The contemporary writer Robert Fulghum said something similar, only more succinctly: “Don’t worry that your children never listen to you; worry that they are always watching you.”
Friends, we are imperfect people, impatient people, insensitive-and-sometimes- overwrought-with-stress people. We are often like the 13-year-old boy who, when asked by his dad why he hit his sister Jenny, at first said, “I don’t know”; he was not usually physical, especially with his sister. But an hour later he came to his waiting dad and said, “I was in my room thinking about it, and I remembered that my math teacher embarrassed me in front of the whole class today. I was so mad at her, but I couldn’t do anything about it, so I just kept all those bad feelings inside of me all day. I think I just let them all out at Jenny.”
Like it or not, we have the power to bless and the power to curse. Whether we are a mom, a dad, a teacher, a grandparent, a coach, a caregiver, a boss, or a friend, we need to tend and reflect on the images that drive us and the lasting images that we create that have the power to bless or curse another; and not only that one, but all the relationships that ripple out from that one to the world.

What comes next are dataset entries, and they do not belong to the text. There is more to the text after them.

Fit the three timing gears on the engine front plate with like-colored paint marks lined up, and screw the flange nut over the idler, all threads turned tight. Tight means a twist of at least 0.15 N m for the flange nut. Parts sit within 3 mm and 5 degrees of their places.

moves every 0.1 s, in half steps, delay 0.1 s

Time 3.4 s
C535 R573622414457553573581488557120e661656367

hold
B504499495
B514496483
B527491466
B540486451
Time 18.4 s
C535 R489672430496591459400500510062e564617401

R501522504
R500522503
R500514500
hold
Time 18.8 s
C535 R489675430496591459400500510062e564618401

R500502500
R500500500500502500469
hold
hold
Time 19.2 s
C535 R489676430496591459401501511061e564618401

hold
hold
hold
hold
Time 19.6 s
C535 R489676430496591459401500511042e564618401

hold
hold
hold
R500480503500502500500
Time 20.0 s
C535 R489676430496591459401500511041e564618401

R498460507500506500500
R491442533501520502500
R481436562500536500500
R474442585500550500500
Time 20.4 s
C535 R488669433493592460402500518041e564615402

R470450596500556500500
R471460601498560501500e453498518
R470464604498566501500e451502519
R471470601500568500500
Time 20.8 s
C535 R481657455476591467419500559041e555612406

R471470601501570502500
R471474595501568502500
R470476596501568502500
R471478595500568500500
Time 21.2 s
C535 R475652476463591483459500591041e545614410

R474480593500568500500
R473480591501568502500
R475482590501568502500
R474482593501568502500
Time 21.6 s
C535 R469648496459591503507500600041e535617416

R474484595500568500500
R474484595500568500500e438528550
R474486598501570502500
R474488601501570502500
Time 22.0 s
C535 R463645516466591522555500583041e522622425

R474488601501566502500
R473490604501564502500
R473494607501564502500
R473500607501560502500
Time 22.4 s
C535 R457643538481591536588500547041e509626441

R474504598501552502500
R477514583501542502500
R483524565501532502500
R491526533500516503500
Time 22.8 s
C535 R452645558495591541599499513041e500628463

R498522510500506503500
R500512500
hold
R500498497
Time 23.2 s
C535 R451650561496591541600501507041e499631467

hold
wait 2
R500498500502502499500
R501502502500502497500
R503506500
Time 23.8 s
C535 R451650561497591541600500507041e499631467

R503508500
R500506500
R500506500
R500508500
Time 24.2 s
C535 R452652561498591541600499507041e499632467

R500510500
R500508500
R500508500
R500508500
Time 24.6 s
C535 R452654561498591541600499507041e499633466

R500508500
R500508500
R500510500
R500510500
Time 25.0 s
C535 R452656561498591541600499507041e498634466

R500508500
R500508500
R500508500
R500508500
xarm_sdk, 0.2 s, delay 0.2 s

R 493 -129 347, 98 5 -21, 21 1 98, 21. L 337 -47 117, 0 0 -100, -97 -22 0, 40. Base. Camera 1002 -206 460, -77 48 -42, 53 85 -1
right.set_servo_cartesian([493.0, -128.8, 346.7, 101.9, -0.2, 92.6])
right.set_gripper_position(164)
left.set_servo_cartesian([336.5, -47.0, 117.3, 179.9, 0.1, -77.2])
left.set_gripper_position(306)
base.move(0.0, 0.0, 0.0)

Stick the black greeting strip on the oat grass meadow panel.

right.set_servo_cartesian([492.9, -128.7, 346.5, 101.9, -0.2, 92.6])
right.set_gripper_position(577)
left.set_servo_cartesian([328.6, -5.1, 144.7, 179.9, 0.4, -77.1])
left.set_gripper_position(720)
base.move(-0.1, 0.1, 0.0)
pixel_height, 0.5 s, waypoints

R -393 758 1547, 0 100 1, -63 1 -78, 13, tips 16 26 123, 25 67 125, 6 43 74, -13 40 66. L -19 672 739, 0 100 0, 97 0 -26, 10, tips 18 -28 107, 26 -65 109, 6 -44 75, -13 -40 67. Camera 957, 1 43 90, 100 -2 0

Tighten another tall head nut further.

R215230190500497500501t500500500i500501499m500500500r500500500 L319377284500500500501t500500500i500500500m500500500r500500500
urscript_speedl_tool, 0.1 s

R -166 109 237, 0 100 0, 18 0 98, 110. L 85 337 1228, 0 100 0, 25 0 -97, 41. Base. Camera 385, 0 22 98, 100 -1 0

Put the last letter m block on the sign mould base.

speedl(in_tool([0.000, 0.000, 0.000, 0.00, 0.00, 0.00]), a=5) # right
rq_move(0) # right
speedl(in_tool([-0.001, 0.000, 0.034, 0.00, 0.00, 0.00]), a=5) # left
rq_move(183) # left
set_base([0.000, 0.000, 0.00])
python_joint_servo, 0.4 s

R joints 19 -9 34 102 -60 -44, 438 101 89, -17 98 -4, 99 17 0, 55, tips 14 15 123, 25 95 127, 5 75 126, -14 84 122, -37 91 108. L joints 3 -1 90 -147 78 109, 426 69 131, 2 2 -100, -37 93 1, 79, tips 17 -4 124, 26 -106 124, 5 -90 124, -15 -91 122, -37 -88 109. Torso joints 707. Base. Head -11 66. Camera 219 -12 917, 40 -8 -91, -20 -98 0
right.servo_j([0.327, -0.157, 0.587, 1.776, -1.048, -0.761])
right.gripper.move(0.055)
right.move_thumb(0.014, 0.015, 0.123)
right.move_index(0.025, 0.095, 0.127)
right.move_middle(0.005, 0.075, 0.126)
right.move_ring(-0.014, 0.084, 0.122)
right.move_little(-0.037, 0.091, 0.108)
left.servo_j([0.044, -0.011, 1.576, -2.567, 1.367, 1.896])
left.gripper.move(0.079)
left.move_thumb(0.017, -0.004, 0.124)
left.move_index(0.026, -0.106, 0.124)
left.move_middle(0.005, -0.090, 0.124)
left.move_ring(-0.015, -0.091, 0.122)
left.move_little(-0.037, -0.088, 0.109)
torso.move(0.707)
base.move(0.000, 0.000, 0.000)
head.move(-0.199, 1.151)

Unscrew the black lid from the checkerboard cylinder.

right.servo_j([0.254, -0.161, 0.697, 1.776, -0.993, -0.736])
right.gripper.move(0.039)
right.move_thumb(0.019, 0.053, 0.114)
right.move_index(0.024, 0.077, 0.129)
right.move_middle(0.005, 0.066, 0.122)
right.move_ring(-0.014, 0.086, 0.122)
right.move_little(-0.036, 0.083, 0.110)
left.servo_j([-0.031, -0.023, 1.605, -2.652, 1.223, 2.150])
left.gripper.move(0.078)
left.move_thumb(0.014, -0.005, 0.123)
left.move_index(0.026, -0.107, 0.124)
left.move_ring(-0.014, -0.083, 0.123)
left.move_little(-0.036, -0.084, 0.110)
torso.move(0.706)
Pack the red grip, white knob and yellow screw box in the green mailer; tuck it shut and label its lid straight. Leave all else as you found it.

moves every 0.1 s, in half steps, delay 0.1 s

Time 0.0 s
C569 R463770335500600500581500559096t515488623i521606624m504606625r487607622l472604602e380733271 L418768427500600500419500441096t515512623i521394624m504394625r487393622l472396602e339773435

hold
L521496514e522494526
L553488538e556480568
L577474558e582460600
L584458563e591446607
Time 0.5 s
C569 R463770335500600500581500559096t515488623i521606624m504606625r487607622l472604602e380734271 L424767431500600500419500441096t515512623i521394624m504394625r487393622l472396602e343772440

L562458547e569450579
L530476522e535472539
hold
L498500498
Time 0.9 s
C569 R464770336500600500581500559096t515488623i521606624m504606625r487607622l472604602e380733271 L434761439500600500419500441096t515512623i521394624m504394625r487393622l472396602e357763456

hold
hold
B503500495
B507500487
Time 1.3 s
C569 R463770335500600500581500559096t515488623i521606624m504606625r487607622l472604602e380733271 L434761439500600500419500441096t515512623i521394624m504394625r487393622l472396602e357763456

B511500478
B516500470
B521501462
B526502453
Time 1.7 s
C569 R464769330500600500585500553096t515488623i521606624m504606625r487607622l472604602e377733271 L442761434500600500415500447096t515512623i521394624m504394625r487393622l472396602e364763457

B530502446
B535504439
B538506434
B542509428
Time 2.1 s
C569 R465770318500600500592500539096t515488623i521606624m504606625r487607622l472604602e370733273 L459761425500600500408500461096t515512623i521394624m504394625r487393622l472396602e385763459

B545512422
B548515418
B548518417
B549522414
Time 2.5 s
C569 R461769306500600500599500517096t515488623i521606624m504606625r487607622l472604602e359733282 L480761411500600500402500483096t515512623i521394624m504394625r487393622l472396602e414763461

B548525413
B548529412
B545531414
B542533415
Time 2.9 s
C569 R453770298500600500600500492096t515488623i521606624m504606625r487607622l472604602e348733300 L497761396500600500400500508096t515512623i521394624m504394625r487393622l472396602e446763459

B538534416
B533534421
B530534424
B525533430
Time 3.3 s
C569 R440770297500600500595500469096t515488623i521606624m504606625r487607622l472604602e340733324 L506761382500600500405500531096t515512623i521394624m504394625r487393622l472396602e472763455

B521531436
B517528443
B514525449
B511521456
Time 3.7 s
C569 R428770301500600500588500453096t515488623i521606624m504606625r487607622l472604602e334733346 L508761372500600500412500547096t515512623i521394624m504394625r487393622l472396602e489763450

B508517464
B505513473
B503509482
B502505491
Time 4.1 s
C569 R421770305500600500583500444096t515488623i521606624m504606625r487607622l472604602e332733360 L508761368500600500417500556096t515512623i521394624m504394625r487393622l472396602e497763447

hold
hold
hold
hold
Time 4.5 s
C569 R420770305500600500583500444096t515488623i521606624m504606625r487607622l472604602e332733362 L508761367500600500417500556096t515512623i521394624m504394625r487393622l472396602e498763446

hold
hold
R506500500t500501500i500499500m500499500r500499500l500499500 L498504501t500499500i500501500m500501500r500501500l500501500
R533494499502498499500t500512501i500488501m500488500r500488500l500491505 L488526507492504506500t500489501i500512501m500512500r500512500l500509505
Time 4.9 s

Of course, we do and we will make mistakes. But that’s why the Duke isn’t our Savior… we can apologize! We can confess our failings to each other and invite healing. Far from being a weakness, in our God’s eyes humility and confession are strengths that leads to many more strengths.
Owning and righting wrongs is a sign of self-confidence and wisdom. Recognizing when pride or selfishness is damaging those around us is a gift of grace that redeems what was a curse and creates the power of forgiveness.
And the power of forgiveness shapes a life that longs to bless. May this power be yours, for the sake of the ones you love, for the joy it will bring your days, and for the glory it will bring to our God. In the name of the Father and of the Son and of the Holy Spirit. Amen.